Home Services Articles Presentations Books Speaking 2021 Social Media Database Links Contact Us

An Introduction to Recursive SQL

by Craig S. Mullins

If you are a SQL programmer, learning recursive SQL techniques can be a boon to your productivity. A recursive query is one that refers to itself. I think the best way to quickly grasp the concept of recursion is to think about a mirror that is reflected into another mirror and when you look into it you get never-ending reflections of yourself. This is recursion in action.

Different DBMS products implement recursive SQL in different ways. Recursion is implemented in standard SQL-99 using common table expressions (CTEs). DB2, Microsoft SQL Server, Oracle and PostgreSQL all support recursive queries using CTEs. Note that Oracle also offers an alternative syntax using the CONNECT BY construct, which we will not discuss here.

A CTE can be thought of as a named temporary table within a SQL statement that is retained for the duration of that statement. There can be many CTEs in a single SQL statement but each must have a unique name. A CTE is defined at the beginning of a query using the WITH clause.

Now before we dive into recursion, let’s first look at some data that would benefit from being read recursively. Figure 1 shows a hierarchic organization chart.

A table holding this data could be
set up as follows:

CREATE TABLE ORG_CHART

(MGR_ID SMALLINT,

EMP_ID SMALLINT,

EMP_NAME CHAR(20)

);

Of course, this is a simple implemen-tation and many more columns would likely be needed for a production hierarchy. But the simplicity of this table will suit our purposes for learning recursion. To make the data in this table match our diagram, we would load the table as shown in Table 1.

Figure 1. A sample hierarchy

Table 1. Sample data

The MGR_ID for the top-most node is set to some value indicating that there is no parent for this row, in this case –1 is used.
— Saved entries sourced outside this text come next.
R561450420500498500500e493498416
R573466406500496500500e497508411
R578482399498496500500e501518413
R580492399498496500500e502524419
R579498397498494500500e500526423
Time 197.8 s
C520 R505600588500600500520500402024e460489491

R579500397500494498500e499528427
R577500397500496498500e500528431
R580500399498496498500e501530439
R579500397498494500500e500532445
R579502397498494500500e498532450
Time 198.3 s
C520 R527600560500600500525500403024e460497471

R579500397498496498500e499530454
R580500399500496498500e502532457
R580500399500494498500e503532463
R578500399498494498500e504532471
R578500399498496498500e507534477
Now that we have loaded the data we can code a query to walk the hierarchy using recursive SQL. Suppose we need to report on the entire organizational structure under LIL BOSS. The following recursive SQL using a CTE will do the trick:

WITH EXPL (MGR_ID, EMP_ID, EMP_NAME) AS

(

SELECT ROOT.MGR_ID, ROOT.EMP_ID, ROOT.EMP_NAME

FROM ORG_CHART ROOT

WHERE ROOT.MGR_ID = 3

UNION ALL

SELECT CHILD.MGR_ID, CHILD.EMP_ID, CHILD.EMP_NAME

FROM EXPL PARENT, ORG_CHART CHILD

WHERE PARENT.EMP_ID = CHILD.MGR_ID

)

SELECT DISTINCT MGR_ID, EMP_ID, EMP_NAME

FROM EXPL

ORDER BY MGR_ID, EMP_ID;

The results of running this query would be as follows:

MGR_ID EMP_ID EMP_NAME

1 3 LIL BOSS

3 6 TEAM LEAD

6 7 LOW MAN

6 8 SCRUB

Let’s break this somewhat complex query down into its constituent pieces to help understand what is going on. First of all, a recursive query is implemented using the WITH clause (using a CTE). The CTE is named EXPL. The first SELECT primes the pump to initialize the “root” of the search. In our case, to start with EMP_ID 3, that is LIL BOSS.
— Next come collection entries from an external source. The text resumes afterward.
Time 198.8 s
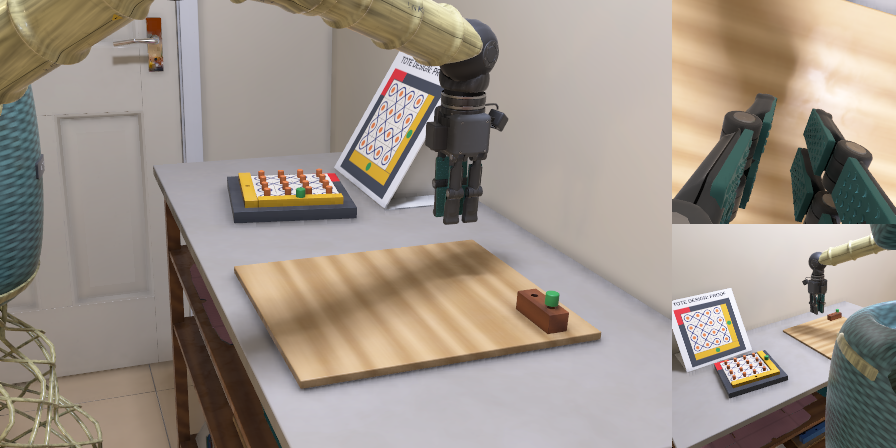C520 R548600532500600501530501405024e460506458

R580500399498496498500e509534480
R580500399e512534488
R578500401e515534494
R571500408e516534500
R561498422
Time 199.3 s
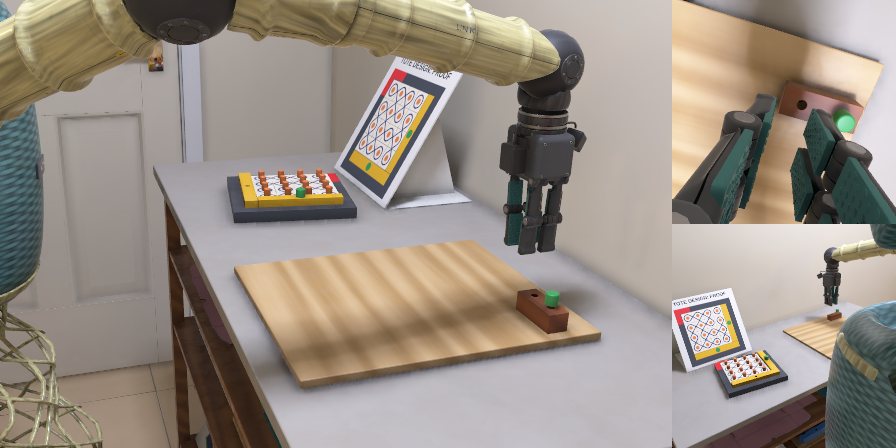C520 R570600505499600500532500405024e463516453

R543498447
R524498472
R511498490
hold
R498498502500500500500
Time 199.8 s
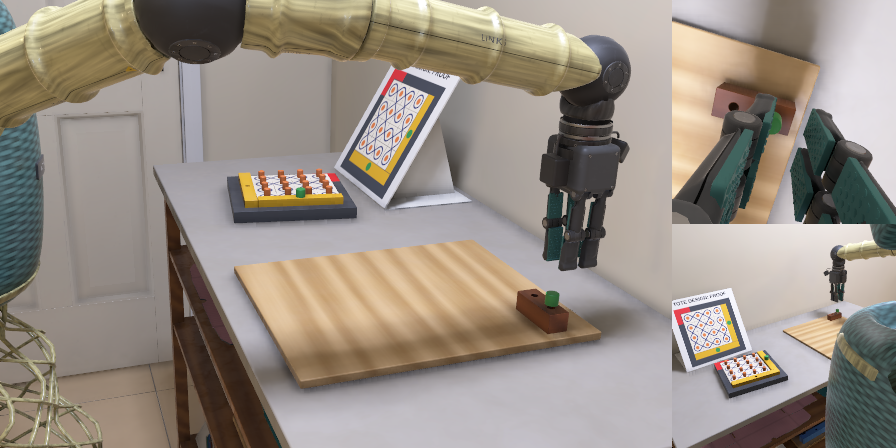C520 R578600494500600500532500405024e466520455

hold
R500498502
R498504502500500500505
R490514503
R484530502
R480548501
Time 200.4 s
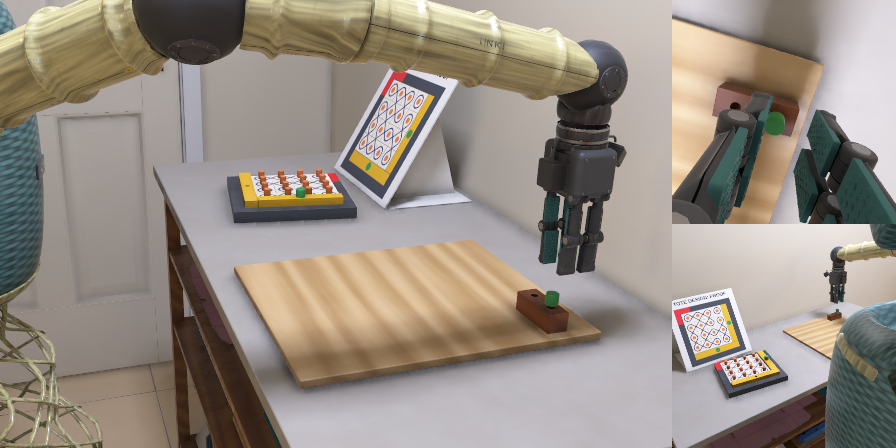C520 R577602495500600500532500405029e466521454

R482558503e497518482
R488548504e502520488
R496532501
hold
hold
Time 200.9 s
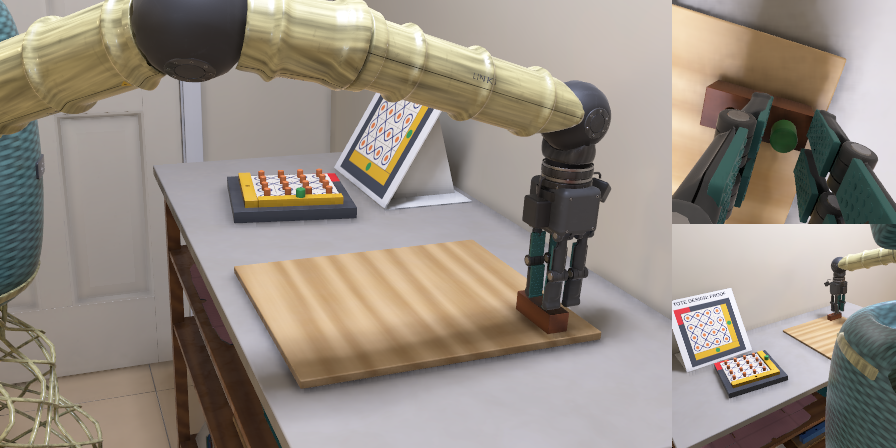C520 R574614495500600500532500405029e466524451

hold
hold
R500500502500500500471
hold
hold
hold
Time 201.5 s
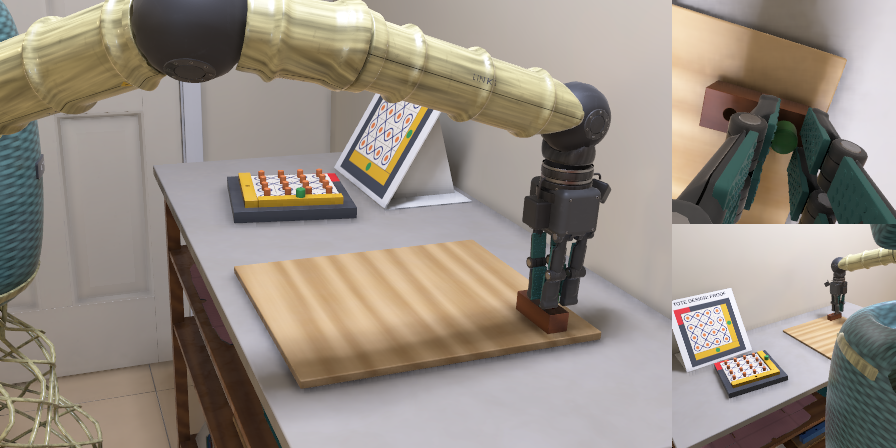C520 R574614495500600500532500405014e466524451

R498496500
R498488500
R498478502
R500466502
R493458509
The next SELECT is an inner join combining the CTE with the table upon which the CTE is based. This is where the recursion comes in. A portion of the CTE definition refers to itself. Finally, we SELECT from the CTE. Similar queries can be written to completely explode the hierarchy to retrieve all the descendants of any given node.

Recursive SQL can be very elegant and efficient. However, because of the difficulty developers can have understanding recursion, it is sometimes thought of as “too inefficient to use frequently.” But, if you have a business need to walk or explode hierarchies in your database, recursive SQL will likely be your most efficient option. What else are you going to do? You can create pre-exploded tables, but this requires denormalization and a lot of pre-processing which will not be efficient. Or you might write your own code to walk a hierarchy. This, too, is fraught with potential problems. You will probably retrieve more data than you need, causing inefficient I/O. And how will you assure that your code is more efficient than the DBMS?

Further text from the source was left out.